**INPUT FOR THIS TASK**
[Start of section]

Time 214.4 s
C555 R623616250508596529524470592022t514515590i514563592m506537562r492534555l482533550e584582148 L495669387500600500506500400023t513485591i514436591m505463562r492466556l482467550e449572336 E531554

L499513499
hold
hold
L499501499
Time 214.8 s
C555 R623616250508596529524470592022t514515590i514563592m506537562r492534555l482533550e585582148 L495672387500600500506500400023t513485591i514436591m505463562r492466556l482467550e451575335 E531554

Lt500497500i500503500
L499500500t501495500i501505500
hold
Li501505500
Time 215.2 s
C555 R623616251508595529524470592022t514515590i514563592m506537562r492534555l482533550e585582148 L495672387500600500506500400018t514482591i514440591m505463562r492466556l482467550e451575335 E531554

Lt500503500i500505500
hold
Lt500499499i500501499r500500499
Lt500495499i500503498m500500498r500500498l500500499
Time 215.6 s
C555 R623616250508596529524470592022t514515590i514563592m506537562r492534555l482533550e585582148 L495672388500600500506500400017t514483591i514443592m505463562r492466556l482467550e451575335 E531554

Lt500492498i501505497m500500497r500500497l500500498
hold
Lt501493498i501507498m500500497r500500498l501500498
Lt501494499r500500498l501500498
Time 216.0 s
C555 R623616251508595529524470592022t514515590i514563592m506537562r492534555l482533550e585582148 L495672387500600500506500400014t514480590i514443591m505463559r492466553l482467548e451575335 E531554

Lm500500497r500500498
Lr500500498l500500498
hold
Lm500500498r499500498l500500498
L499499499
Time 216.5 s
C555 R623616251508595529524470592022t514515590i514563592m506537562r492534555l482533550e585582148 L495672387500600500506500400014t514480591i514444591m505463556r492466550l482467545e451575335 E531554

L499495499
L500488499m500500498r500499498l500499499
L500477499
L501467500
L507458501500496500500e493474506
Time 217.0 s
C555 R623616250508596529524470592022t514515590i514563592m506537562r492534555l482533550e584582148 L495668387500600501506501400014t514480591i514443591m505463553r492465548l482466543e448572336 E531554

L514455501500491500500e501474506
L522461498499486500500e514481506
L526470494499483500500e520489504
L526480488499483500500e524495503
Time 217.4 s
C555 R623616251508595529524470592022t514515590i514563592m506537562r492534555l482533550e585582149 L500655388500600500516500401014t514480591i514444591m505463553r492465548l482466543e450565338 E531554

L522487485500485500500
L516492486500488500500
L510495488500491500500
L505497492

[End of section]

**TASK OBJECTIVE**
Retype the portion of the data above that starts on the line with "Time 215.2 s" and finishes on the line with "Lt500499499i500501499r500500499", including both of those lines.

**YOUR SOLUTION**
Time 215.2 s
C555 R623616251508595529524470592022t514515590i514563592m506537562r492534555l482533550e585582148 L495672387500600500506500400018t514482591i514440591m505463562r492466556l482467550e451575335 E531554

Lt500503500i500505500
hold
Lt500499499i500501499r500500499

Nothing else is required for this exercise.